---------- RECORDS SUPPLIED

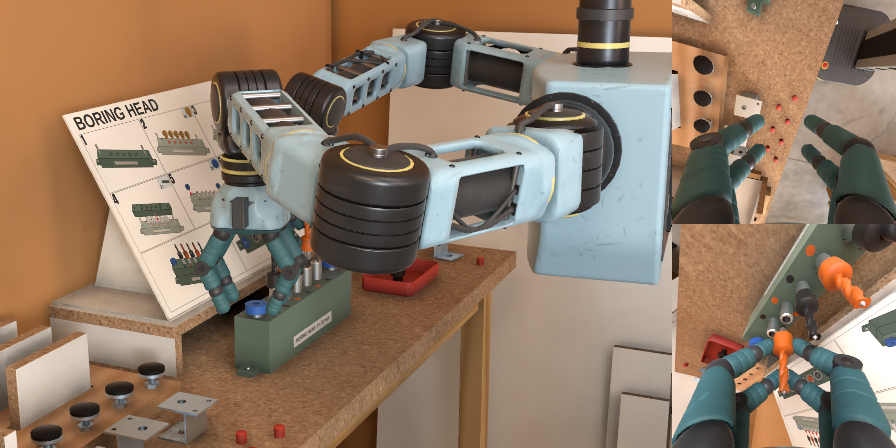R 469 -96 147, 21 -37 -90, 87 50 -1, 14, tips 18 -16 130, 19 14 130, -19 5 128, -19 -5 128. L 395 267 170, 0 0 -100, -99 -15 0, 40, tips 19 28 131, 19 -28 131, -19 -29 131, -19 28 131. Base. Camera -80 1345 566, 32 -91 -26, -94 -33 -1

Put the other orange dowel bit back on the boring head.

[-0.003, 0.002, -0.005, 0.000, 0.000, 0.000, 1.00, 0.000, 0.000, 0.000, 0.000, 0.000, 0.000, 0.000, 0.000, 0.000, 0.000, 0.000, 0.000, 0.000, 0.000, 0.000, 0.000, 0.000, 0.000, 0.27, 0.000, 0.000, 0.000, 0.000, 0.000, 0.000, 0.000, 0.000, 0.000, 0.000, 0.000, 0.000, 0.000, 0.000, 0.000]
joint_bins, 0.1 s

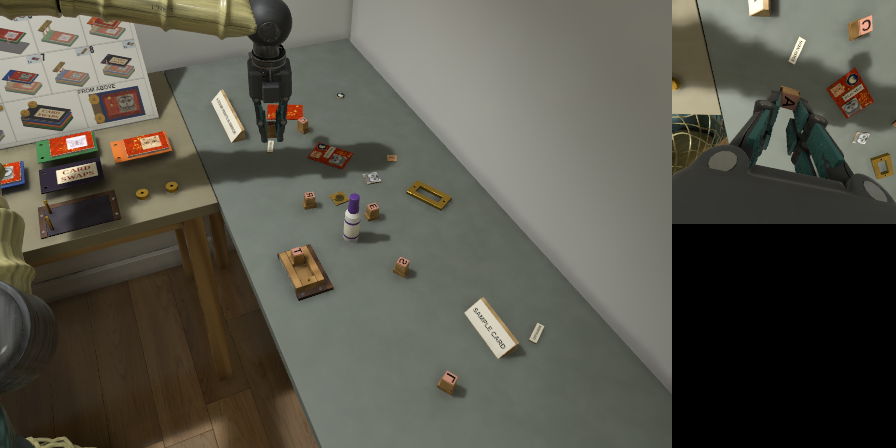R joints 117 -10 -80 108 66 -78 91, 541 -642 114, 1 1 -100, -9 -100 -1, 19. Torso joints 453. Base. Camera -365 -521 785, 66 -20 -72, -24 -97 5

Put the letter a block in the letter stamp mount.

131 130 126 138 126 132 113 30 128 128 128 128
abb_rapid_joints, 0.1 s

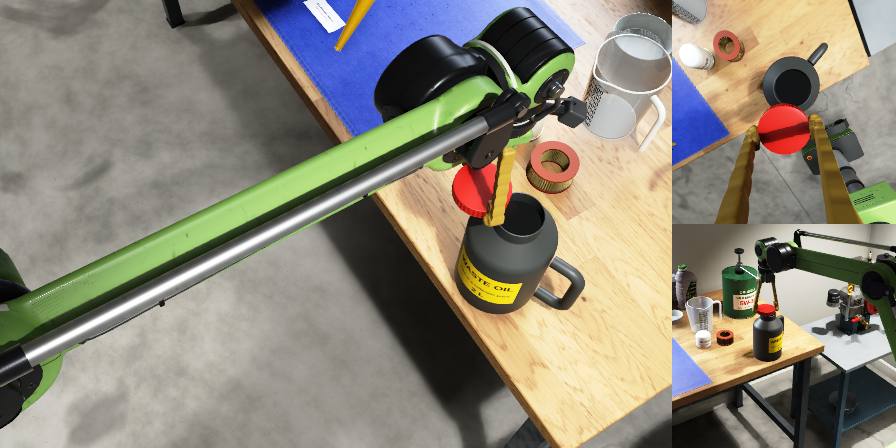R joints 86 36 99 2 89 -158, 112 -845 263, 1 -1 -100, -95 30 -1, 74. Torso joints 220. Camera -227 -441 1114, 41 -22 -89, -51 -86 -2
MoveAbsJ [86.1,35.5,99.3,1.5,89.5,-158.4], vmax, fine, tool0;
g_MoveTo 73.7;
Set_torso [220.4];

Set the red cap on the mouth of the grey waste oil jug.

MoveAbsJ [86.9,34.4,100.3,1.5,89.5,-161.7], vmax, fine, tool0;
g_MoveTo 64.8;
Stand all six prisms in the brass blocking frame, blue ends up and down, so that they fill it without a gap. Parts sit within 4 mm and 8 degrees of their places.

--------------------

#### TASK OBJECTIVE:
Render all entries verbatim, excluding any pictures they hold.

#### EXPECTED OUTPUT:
R 469 -96 147, 21 -37 -90, 87 50 -1, 14, tips 18 -16 130, 19 14 130, -19 5 128, -19 -5 128. L 395 267 170, 0 0 -100, -99 -15 0, 40, tips 19 28 131, 19 -28 131, -19 -29 131, -19 28 131. Base. Camera -80 1345 566, 32 -91 -26, -94 -33 -1

Put the other orange dowel bit back on the boring head.

[-0.003, 0.002, -0.005, 0.000, 0.000, 0.000, 1.00, 0.000, 0.000, 0.000, 0.000, 0.000, 0.000, 0.000, 0.000, 0.000, 0.000, 0.000, 0.000, 0.000, 0.000, 0.000, 0.000, 0.000, 0.000, 0.27, 0.000, 0.000, 0.000, 0.000, 0.000, 0.000, 0.000, 0.000, 0.000, 0.000, 0.000, 0.000, 0.000, 0.000, 0.000]
joint_bins, 0.1 s

R joints 117 -10 -80 108 66 -78 91, 541 -642 114, 1 1 -100, -9 -100 -1, 19. Torso joints 453. Base. Camera -365 -521 785, 66 -20 -72, -24 -97 5

Put the letter a block in the letter stamp mount.

131 130 126 138 126 132 113 30 128 128 128 128
abb_rapid_joints, 0.1 s

R joints 86 36 99 2 89 -158, 112 -845 263, 1 -1 -100, -95 30 -1, 74. Torso joints 220. Camera -227 -441 1114, 41 -22 -89, -51 -86 -2
MoveAbsJ [86.1,35.5,99.3,1.5,89.5,-158.4], vmax, fine, tool0;
g_MoveTo 73.7;
Set_torso [220.4];

Set the red cap on the mouth of the grey waste oil jug.

MoveAbsJ [86.9,34.4,100.3,1.5,89.5,-161.7], vmax, fine, tool0;
g_MoveTo 64.8;
Stand all six prisms in the brass blocking frame, blue ends up and down, so that they fill it without a gap. Parts sit within 4 mm and 8 degrees of their places.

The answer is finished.